We had each other for a fleeting moment, until we spliced and the decay of loneliness again set in. We turned into one whole thing, a glob of pointlessness desperate to find a reason for itself. And so it multiplied, no matter how many relationships we formed, no matter how many people we met, we were a decaying, perpetually unwinding ball of twine. We looked for others, and once we sucked in the rest, once the black hole sucked in all the people, the objects, and all the light, we were still an insignificantly small speck in space, in complete solitude.

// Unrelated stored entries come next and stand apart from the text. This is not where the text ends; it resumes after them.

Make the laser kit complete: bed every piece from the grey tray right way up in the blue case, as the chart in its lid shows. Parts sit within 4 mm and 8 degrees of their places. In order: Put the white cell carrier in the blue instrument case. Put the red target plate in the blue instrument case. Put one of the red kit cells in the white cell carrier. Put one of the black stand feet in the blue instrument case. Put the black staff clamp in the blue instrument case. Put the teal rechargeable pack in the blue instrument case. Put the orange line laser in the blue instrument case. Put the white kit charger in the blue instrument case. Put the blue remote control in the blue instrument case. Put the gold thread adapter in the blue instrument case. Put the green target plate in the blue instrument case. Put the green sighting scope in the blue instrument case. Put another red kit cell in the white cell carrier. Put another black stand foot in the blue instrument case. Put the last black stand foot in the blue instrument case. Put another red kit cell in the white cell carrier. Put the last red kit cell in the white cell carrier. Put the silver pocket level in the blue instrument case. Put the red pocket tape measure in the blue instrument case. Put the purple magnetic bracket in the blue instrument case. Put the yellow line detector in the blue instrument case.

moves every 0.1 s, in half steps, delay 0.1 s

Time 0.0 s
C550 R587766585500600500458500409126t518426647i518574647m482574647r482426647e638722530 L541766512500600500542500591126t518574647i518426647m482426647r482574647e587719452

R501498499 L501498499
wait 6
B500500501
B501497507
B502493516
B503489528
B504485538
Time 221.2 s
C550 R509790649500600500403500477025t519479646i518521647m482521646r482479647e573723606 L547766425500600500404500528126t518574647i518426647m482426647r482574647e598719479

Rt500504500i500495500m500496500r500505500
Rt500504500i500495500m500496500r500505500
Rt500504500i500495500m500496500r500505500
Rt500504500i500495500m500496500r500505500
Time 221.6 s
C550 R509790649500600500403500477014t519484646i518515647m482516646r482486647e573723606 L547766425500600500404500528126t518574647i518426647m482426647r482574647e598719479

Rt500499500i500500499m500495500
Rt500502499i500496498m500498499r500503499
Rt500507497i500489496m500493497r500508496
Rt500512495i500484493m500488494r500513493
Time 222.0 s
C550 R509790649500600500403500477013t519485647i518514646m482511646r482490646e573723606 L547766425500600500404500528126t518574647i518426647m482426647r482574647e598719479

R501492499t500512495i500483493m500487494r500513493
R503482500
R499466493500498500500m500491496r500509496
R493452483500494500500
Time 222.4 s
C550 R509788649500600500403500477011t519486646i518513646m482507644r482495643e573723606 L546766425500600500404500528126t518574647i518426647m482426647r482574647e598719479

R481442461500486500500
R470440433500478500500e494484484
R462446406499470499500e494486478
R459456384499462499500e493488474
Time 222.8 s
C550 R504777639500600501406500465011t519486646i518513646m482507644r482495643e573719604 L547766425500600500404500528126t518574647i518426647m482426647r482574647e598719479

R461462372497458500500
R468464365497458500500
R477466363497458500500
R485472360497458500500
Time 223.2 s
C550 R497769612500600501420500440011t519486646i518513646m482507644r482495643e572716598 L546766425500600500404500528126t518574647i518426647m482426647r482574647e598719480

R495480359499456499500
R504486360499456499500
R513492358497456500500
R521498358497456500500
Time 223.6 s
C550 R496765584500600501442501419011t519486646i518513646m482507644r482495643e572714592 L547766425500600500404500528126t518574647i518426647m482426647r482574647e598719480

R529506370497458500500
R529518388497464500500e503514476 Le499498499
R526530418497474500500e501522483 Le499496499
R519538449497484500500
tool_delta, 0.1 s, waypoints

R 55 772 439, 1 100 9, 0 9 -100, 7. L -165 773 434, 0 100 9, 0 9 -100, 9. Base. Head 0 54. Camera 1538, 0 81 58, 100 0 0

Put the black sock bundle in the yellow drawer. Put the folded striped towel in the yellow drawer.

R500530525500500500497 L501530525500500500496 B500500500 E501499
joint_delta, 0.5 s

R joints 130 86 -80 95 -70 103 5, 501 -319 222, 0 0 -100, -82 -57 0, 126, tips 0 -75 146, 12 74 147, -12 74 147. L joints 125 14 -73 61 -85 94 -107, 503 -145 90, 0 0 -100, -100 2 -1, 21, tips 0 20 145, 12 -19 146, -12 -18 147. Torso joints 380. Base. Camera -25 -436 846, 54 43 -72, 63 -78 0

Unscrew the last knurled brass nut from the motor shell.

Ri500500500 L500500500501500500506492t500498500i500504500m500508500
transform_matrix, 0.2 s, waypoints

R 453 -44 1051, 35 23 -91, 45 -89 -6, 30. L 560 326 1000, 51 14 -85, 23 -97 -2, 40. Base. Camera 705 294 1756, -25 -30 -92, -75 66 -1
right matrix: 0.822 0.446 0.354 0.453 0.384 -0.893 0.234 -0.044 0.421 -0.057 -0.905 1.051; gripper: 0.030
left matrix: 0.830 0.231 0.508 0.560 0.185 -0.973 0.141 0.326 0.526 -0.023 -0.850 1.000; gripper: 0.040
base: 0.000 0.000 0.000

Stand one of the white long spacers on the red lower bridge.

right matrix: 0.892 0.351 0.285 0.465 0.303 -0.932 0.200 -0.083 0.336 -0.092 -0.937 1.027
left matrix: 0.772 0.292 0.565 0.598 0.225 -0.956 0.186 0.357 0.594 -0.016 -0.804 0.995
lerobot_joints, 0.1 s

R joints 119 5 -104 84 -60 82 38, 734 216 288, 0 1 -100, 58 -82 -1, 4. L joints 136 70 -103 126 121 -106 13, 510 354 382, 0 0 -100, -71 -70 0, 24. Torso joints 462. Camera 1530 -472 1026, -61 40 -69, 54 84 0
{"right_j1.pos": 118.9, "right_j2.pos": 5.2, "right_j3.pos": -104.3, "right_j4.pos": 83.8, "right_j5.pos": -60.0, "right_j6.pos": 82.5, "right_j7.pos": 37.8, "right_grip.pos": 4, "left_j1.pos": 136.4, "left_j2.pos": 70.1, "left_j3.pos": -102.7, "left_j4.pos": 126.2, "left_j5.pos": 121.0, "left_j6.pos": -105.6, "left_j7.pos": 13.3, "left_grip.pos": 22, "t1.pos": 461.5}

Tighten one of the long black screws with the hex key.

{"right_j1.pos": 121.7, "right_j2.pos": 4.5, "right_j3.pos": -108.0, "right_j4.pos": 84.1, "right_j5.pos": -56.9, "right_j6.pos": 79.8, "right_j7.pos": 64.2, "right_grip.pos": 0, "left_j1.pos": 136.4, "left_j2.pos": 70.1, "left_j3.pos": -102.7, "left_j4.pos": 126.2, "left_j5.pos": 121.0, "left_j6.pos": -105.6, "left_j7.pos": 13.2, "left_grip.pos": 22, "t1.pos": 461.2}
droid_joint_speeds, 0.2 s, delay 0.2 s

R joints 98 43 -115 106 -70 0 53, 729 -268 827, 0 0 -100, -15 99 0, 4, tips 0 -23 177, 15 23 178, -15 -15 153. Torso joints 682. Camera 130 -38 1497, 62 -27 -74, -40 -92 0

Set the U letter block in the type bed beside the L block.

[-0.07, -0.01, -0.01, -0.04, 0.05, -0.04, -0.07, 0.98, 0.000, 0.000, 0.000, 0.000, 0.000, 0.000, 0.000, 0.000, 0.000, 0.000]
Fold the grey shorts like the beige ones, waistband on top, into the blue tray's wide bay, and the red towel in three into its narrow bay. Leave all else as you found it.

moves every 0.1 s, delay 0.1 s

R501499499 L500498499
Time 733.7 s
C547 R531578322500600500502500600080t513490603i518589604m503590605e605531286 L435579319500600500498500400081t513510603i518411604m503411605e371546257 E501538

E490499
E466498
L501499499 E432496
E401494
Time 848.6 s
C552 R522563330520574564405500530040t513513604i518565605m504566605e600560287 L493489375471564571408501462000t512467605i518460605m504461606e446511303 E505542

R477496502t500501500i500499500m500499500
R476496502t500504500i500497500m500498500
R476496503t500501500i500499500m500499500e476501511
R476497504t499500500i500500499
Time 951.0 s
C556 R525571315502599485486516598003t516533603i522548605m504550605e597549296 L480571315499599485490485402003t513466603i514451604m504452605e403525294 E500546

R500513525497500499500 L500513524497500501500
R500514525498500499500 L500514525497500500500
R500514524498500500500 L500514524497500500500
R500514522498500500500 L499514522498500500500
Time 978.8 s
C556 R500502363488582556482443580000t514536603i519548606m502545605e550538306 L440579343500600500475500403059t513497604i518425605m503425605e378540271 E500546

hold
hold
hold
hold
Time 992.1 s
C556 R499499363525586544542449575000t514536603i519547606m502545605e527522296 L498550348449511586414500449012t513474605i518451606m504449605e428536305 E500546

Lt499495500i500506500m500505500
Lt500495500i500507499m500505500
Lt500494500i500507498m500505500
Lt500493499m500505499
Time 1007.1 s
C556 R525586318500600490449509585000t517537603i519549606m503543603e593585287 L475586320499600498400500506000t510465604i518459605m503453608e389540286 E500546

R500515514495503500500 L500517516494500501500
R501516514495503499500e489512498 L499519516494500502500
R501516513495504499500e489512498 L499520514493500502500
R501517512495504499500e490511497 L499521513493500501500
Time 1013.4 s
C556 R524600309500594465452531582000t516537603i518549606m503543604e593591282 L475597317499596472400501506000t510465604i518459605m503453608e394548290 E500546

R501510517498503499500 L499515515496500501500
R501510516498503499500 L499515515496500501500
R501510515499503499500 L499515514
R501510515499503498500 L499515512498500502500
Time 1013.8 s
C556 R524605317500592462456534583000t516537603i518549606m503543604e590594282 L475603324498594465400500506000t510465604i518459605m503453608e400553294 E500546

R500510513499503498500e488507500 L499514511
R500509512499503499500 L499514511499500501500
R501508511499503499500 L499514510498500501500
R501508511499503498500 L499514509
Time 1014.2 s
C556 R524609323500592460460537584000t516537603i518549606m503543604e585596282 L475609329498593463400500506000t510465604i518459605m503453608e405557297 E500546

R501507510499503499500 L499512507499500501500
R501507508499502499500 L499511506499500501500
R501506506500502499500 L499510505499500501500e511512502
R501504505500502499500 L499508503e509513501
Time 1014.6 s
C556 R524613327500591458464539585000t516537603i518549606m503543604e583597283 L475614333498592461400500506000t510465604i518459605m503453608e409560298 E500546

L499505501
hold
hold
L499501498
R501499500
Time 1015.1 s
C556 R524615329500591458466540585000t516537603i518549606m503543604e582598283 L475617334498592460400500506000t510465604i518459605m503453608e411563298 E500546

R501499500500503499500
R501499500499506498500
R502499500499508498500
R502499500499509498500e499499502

So we ran. Away from something, to something, we weren’t sure. We fled from solitude, rushed to find the kind of entertainment only company can provide, driving on and on in a mindless way. Temporary solutions, temporary connections, temporary associations. The voyage, the journey, was our company. Our goal was running, and we were under the misinformed assumption that our goal was something definite, as though running were merely a means to an end.
Our road was relationships, our road was friendships, sex, late night talks and incredulous morning yawns. We were on a directionless, avenue-less journey, one-way, forever turning left. We came full circle, again and again and again, and we never stopped. We never stopped because we knew stopping meant forfeiting, succumbing to the will of nature -- to have us die alone, with hardly a funeral marking the failed Zippo lighter we placed a $100 bet on that was our aggregate life. We never gave up.
And because we thought we were running a victory lap round the fools that were secure in their lonely homes and tired families, we ended our voyage not of our own will. The voyage ended for us, the spark of life we had once ignited blew out just like that Zippo, but instead of betting 100 bucks, we bet our lives. We risked our necks, and our necks snapped. We wallowed in our torture chambers, we jumped in our cars, connected the fatal tubes from exhaust to within, windows closed and all, and we sat and drove while death crept in.
Numb, we drove and drove, and we thought we were getting somewhere. Little did we know that we were on a road that led nowhere, and even if it had, the carbon monoxide reached us long before we had a chance to catch a glimpse. And so our voyage, our goal and destination, was over before we had a chance to place any bets. Our necks snapped, and we were gone, off the face of the planet, in a tiny car, smoggy and confused, a speck the size of the dotted lines on our roads, and moving just as fast, with only corpses inside, just driving and driving and driving.
And they pulled us out of the wreckage, all of us, the entirety of the world pulled out from the tiny, vapor riddled speck on its surface, but by then it was too late. We were gone, we’d destroyed ourselves, we’d destroyed our surroundings and our hearts and our lives, everything that was dear to us, and we’d ended up nowhere. After so many years of driving, we were the ones who needed to be saved. And always, always, our rescue was too little, too late.